A Ukrainian Catholic parish was established in Sydney in 1912 and remains active to this day (with its parish priest occasionally serving in Halifax). A Ukrainian Orthodox church parish was also active there from the mid-1930s to the early 1950s. The Ukrainian Catholic church in Quebec is centered in Montreal, where it has 6 parishes. Several northern communities are served by a priest located in Val d’Or. As well there are chapels in the province’s rural Ukrainian recreation centers. The Quebec and Nova Scotia churches are administered by the Eparchy of Toronto and Eastern Canada. There are 3 Ukrainian Orthodox parishes in Montreal, but none in other parts of the province. They are administered by the Eastern Diocese of the Ukrainian Orthodox Church of Canada.
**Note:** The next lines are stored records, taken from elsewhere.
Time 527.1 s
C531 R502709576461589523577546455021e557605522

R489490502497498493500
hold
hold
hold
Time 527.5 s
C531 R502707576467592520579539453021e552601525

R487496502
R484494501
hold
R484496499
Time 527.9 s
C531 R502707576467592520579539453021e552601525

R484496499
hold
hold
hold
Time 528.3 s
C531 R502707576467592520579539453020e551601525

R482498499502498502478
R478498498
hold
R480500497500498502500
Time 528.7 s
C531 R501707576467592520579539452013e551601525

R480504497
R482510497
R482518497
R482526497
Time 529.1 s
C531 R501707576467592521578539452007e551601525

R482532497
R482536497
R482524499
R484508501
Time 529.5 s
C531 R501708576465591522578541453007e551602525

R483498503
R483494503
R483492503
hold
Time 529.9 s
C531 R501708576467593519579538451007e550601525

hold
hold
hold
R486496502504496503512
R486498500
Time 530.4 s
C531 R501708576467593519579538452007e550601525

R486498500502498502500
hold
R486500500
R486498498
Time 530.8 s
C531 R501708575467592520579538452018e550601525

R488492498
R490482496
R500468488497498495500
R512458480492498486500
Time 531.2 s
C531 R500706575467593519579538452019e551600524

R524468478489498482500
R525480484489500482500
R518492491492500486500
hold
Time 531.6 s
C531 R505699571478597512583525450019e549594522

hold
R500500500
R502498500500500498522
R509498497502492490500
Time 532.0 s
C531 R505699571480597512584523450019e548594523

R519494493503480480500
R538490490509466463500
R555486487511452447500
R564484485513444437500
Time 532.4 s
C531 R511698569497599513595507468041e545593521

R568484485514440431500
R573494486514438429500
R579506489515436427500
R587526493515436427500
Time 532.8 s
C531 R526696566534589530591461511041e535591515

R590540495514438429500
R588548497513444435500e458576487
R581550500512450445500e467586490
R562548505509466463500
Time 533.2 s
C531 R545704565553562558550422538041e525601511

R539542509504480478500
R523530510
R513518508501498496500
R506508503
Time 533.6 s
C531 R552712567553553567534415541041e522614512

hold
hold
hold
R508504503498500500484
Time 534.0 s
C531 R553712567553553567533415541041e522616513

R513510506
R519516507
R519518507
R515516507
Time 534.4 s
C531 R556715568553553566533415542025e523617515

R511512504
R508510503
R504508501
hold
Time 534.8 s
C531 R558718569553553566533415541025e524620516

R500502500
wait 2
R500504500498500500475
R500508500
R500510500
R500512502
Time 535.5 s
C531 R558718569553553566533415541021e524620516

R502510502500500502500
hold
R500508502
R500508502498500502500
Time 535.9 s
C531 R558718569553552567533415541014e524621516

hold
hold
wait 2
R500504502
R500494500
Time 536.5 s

The mainstay of Ukrainian-language education in Quebec and the Atlantic provinces has been Saturday schools. From the teens until the mid-1920s there were two schools in Montreal’s Catholic system that provided instruction in French and Ukrainian. In 1965, Ukrainian was introduced as a language of study (where numbers permitted) in the province’s high schools. In 1978 the Parti Québécois government introduced legislation permitting (bilingual) instruction in languages such as Ukrainian (alongside French), but the community did not pursue this option. In general the province’s Ukrainian Catholic and Ukrainian Orthodox communities maintain a notably Anglophone orientation in respect to education. Ukrainian-language or subject courses have not been taught in Quebec or Atlantic universities with the exception of a quickly discontinued trial Ukrainian history course at Montreal’s Concordia University in 1978–79. Nevertheless, a number of notable Ukrainian academics, including Marko Antonovych, Jaroslav Rudnyckyj, Roman Serbyn, Radoslav Zhuk, and Luba Zuk have been associated with Quebec.

Quebec’s creative talents have included the artist Ruslan Logush, composers George Fiala and Bohdan Veselovsky, pianists Liubka Kolessa, Ireneus Zhuk, and Luba Zuk, filmmaker Yuri Luhovy, and pop singer Luba Kowalchuk.